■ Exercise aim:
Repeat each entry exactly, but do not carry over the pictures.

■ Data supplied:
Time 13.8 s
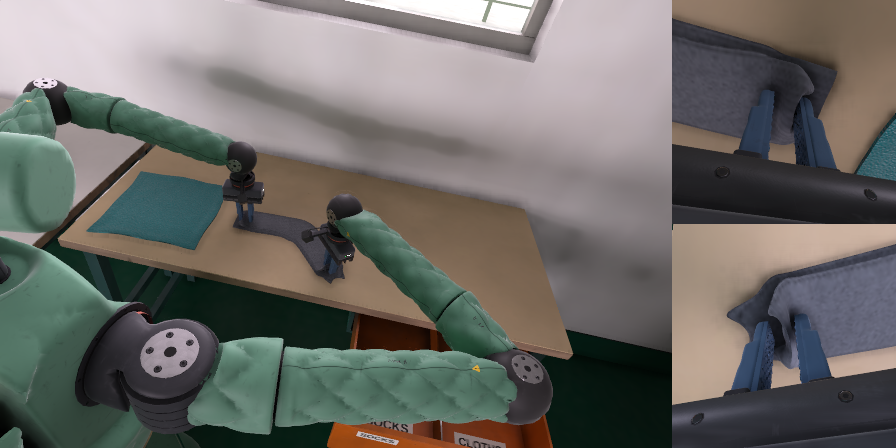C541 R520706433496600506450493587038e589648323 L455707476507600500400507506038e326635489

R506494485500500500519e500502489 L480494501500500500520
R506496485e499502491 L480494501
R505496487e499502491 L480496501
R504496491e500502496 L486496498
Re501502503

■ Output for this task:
Time 13.8 s
C541 R520706433496600506450493587038e589648323 L455707476507600500400507506038e326635489

R506494485500500500519e500502489 L480494501500500500520
R506496485e499502491 L480494501
R505496487e499502491 L480496501
R504496491e500502496 L486496498
Re501502503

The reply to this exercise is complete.